Hope you daughter is okay - all things considered. What on earth did they mean about 'their issues'?

stopfuckingshoutingatme Wed 20-Mar-19 21:33:19

Oh fuck that shit
Mediation ?

Report and I so
Sorry this happened and listen to the warriors on here

So angry angry

WeakAsIAm Wed 20-Mar-19 21:33:47

DD reports the boy has form for this, though nothing previously reported to school.

School report he is very remorseful and 'keen for this not to be spoken about by other pupils' I'll bet he bloody is. I genuinely don't see that as remorse but more I don't want to be in trouble.

No other girls have come forward as yet to report incidents, but I wonder if they would if they knew he was being dealt with?

eastmidswarwicknightnanny Wed 20-Mar-19 21:35:06

Report to police

Also contact safeguarding team at social care who knows what going on for that young person to have done this

School also have a duty to demonstrate how they are protecting all the children including your daughter and this other young person who has committed this offence.

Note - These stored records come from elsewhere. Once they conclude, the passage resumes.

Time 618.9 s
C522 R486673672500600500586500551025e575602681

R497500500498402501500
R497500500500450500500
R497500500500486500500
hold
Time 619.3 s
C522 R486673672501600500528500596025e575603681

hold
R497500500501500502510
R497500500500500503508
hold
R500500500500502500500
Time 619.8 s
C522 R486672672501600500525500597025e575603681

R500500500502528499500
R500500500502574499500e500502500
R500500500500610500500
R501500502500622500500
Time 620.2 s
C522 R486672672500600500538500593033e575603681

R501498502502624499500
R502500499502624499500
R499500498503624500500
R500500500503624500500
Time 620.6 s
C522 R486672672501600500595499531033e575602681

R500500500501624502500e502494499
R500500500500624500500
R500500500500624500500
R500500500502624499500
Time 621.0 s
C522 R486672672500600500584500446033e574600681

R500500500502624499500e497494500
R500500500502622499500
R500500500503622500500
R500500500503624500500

Sounds like school are not following policies

sue51 Wed 20-Mar-19 21:35:15

Police now. The school's response is a disgrace.

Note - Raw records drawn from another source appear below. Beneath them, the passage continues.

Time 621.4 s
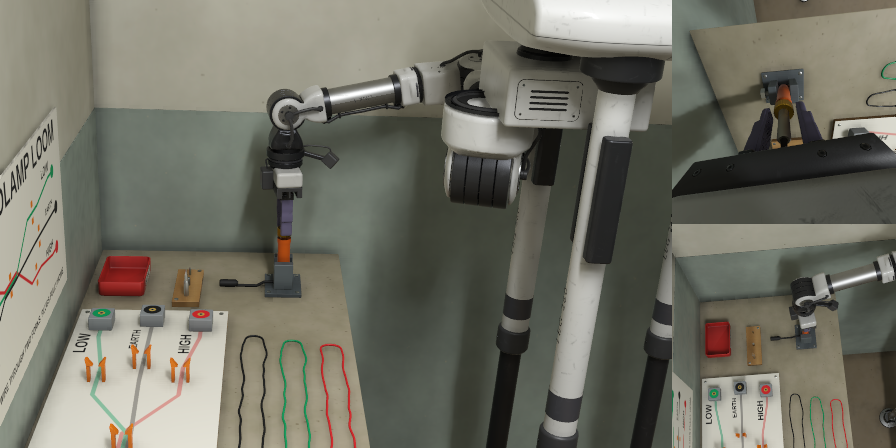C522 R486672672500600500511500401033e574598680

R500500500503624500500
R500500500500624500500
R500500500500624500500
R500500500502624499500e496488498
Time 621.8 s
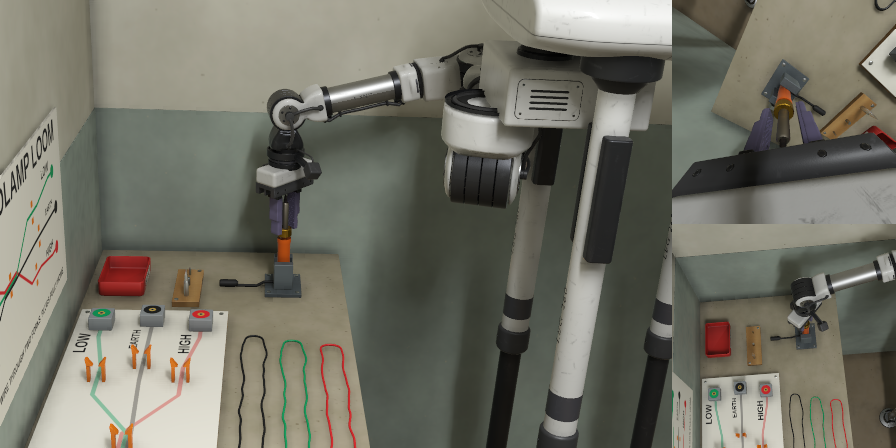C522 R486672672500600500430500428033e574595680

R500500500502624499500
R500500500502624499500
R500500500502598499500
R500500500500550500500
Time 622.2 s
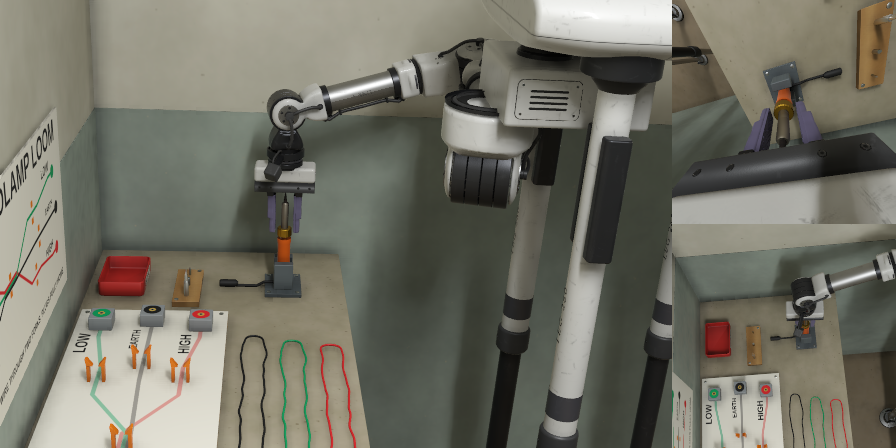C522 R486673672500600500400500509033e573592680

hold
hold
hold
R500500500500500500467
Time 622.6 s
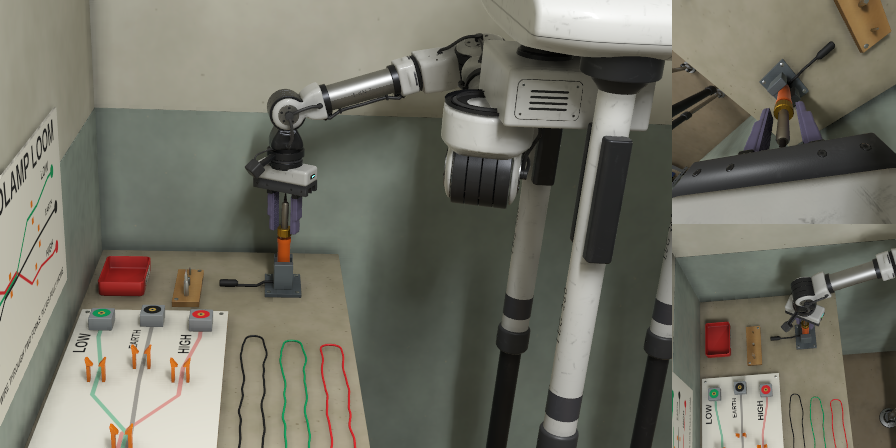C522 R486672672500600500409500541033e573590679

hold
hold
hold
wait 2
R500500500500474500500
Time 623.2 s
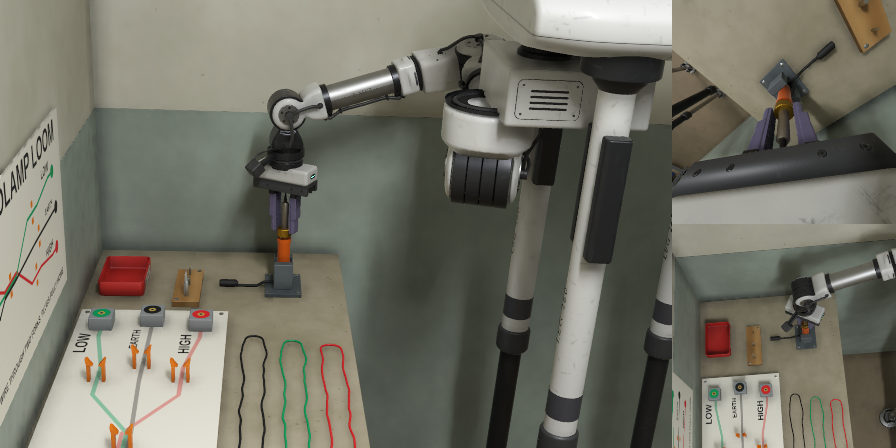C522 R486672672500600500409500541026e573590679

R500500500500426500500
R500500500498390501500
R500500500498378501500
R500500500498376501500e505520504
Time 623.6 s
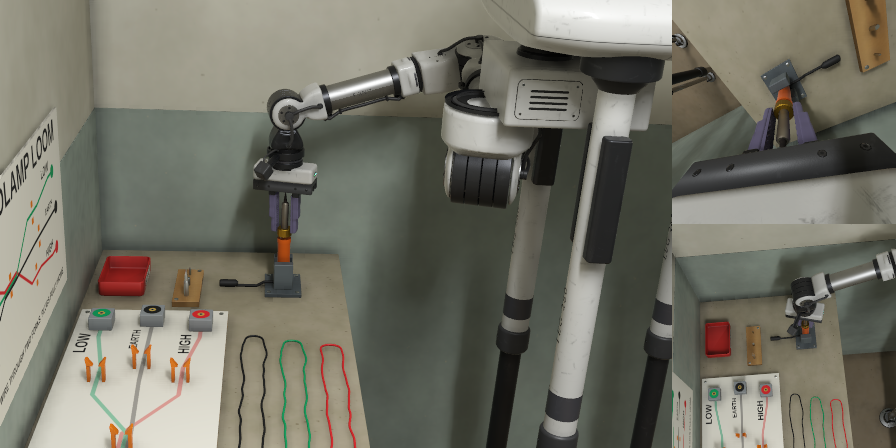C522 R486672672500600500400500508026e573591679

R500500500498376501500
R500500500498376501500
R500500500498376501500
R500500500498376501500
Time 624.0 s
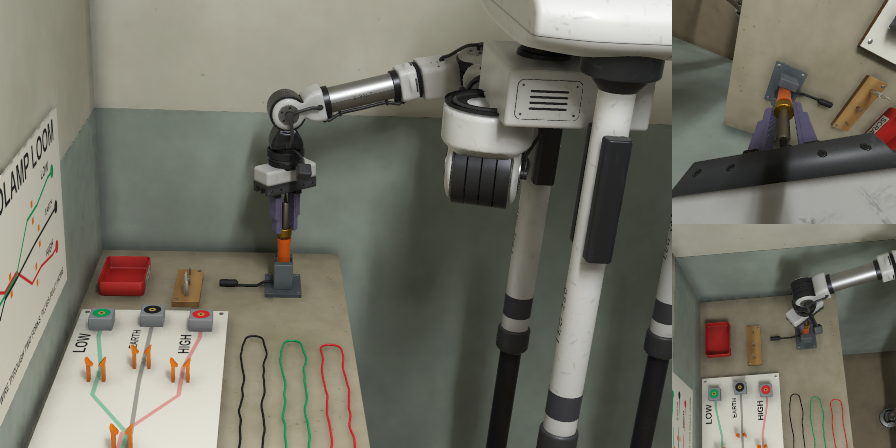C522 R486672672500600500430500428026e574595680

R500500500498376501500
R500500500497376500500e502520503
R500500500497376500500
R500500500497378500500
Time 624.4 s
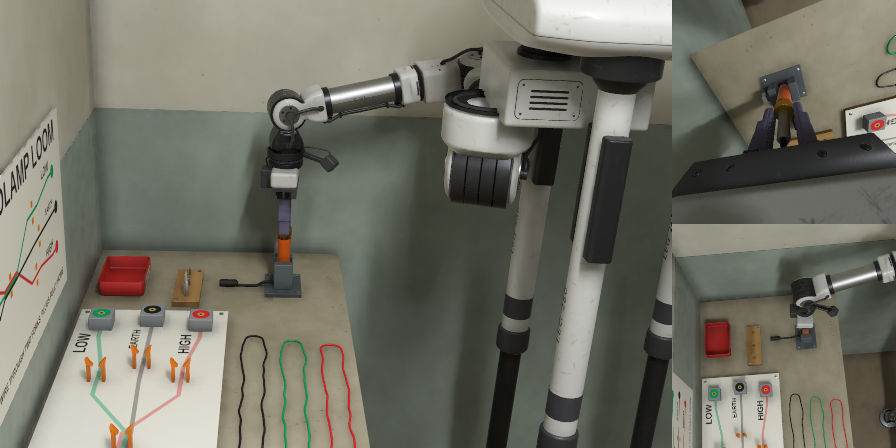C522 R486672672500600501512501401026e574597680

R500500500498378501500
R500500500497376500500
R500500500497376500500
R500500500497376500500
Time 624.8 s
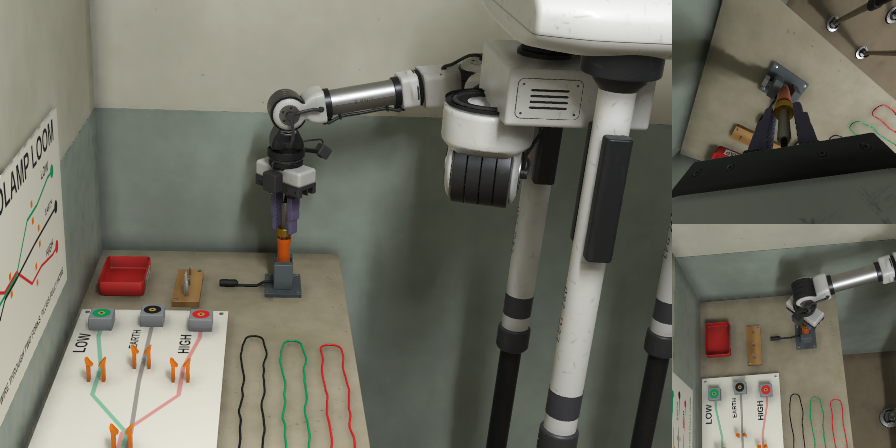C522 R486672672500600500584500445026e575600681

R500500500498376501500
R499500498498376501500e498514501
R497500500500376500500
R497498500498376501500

ADHMeeee Wed 20-Mar-19 21:37:28

He's only sorry because he doesn't want people talking about what he did because he knows he will get a bad rep

SabineUndine Wed 20-Mar-19 21:37:35

Mediation? No chance. That would be like perpetuating the abuse, surely?

NicoAndTheNiners Wed 20-Mar-19 21:37:42

Has he admitted or or denied it? Because if he's admitted it I'm gobsmacked the school think mediation is appropriate. Ask the teachers (if they're women) would they be happy to mediate with someone who sexually assaulted them in the street? Or if the teachers are male ask them if they'd think it was appropriate of their wife was sexually assaulted by a colleague should she have to work with him still after a little chat?

Go to the police, if your dd agrees.

AlpacasAreLlamas Wed 20-Mar-19 21:37:49

Does the boy have rich parents by any chance?

NicoAndTheNiners Wed 20-Mar-19 21:38:48

And make sure your dd doesn't talk to other girls to try and get them to come forward. That could backfire, if she goes to the police they are best placed to know how to try and do this.

QOD Wed 20-Mar-19 21:39:00

SMe happened to a friends son at primary. The abuser was given a social worker and loads of support due to his abusive home background. Innocent friends child had to leave the school

Disgusting

QueenofallIsee Wed 20-Mar-19 21:39:52

Police, without question. I would be livid! The school might be glad of it, I understand that their guidelines for peer on peer abuse are bloody awful and many teachers find them so.